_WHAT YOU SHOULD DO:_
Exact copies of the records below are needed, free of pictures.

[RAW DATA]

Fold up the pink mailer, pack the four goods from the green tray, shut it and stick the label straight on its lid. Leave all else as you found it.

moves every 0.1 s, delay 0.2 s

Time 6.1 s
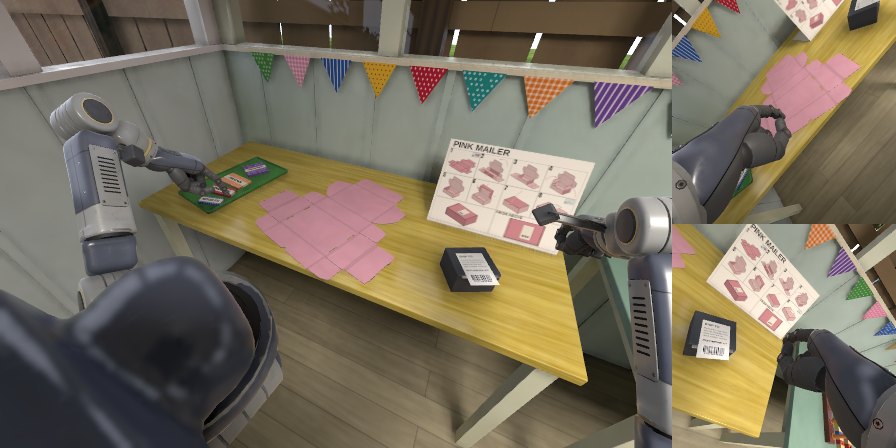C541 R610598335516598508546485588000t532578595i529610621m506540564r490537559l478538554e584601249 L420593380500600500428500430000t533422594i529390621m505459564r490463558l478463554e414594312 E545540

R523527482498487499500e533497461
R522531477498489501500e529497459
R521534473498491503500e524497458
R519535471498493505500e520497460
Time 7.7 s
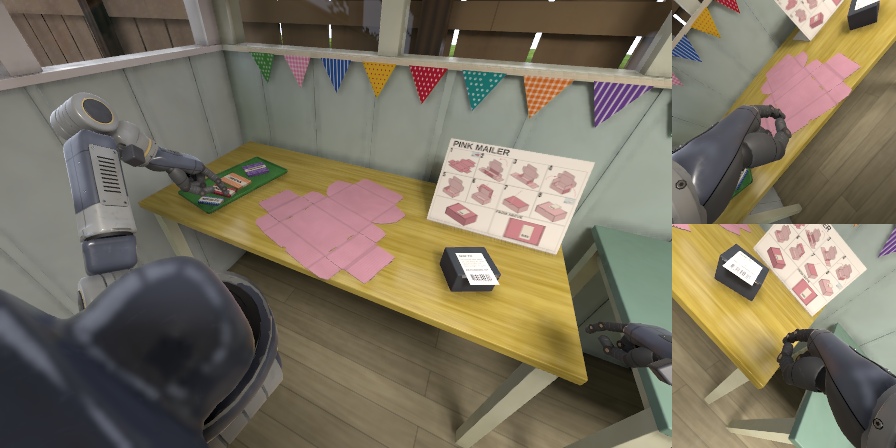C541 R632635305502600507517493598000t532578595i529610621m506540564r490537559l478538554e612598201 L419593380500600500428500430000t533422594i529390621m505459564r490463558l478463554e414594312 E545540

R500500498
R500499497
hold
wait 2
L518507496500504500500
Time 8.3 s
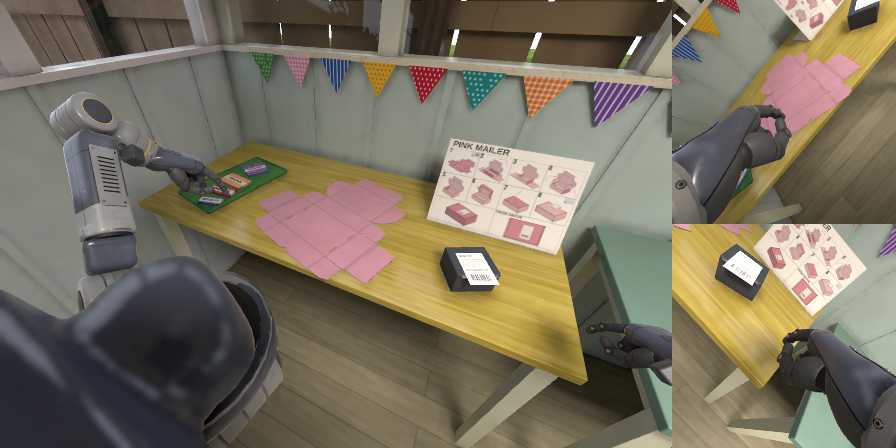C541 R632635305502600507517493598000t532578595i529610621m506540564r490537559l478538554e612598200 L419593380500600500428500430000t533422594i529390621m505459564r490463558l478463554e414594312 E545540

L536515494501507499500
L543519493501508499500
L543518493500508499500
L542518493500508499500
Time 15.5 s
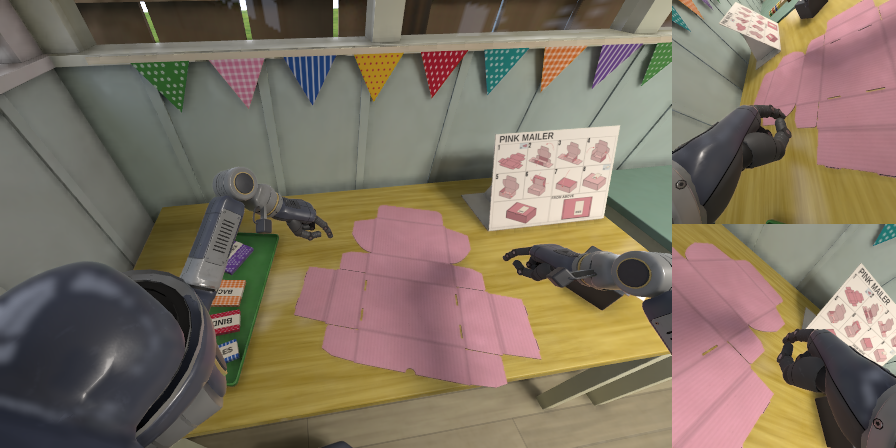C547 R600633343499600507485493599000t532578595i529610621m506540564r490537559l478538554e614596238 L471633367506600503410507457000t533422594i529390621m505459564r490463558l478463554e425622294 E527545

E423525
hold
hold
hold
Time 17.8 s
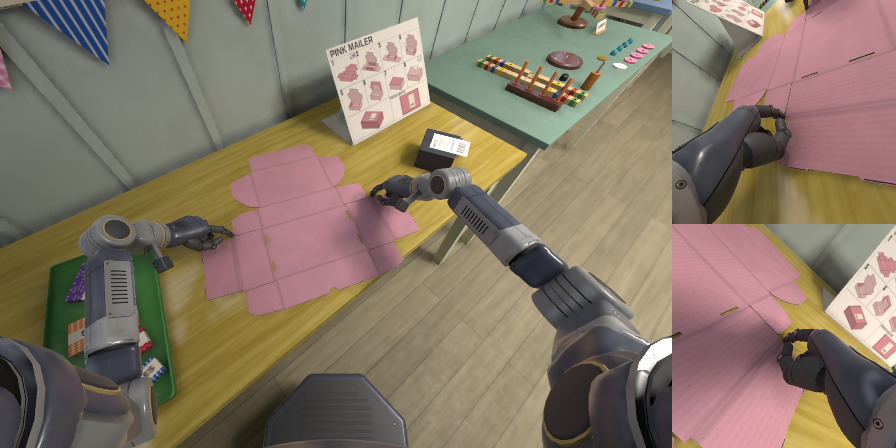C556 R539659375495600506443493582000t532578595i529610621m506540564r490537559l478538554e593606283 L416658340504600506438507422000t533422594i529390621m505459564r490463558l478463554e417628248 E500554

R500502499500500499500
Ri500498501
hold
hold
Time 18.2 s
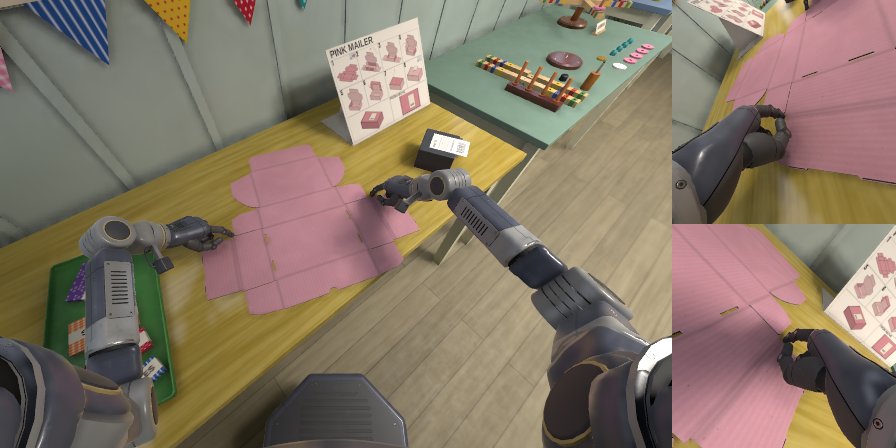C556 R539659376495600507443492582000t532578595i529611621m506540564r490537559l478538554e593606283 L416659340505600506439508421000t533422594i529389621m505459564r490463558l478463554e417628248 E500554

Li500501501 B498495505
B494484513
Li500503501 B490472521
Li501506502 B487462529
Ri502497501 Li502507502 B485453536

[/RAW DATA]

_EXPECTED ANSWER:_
Fold up the pink mailer, pack the four goods from the green tray, shut it and stick the label straight on its lid. Leave all else as you found it.

moves every 0.1 s, delay 0.2 s

Time 6.1 s
C541 R610598335516598508546485588000t532578595i529610621m506540564r490537559l478538554e584601249 L420593380500600500428500430000t533422594i529390621m505459564r490463558l478463554e414594312 E545540

R523527482498487499500e533497461
R522531477498489501500e529497459
R521534473498491503500e524497458
R519535471498493505500e520497460
Time 7.7 s
C541 R632635305502600507517493598000t532578595i529610621m506540564r490537559l478538554e612598201 L419593380500600500428500430000t533422594i529390621m505459564r490463558l478463554e414594312 E545540

R500500498
R500499497
hold
wait 2
L518507496500504500500
Time 8.3 s
C541 R632635305502600507517493598000t532578595i529610621m506540564r490537559l478538554e612598200 L419593380500600500428500430000t533422594i529390621m505459564r490463558l478463554e414594312 E545540

L536515494501507499500
L543519493501508499500
L543518493500508499500
L542518493500508499500
Time 15.5 s
C547 R600633343499600507485493599000t532578595i529610621m506540564r490537559l478538554e614596238 L471633367506600503410507457000t533422594i529390621m505459564r490463558l478463554e425622294 E527545

E423525
hold
hold
hold
Time 17.8 s
C556 R539659375495600506443493582000t532578595i529610621m506540564r490537559l478538554e593606283 L416658340504600506438507422000t533422594i529390621m505459564r490463558l478463554e417628248 E500554

R500502499500500499500
Ri500498501
hold
hold
Time 18.2 s
C556 R539659376495600507443492582000t532578595i529611621m506540564r490537559l478538554e593606283 L416659340505600506439508421000t533422594i529389621m505459564r490463558l478463554e417628248 E500554

Li500501501 B498495505
B494484513
Li500503501 B490472521
Li501506502 B487462529
Ri502497501 Li502507502 B485453536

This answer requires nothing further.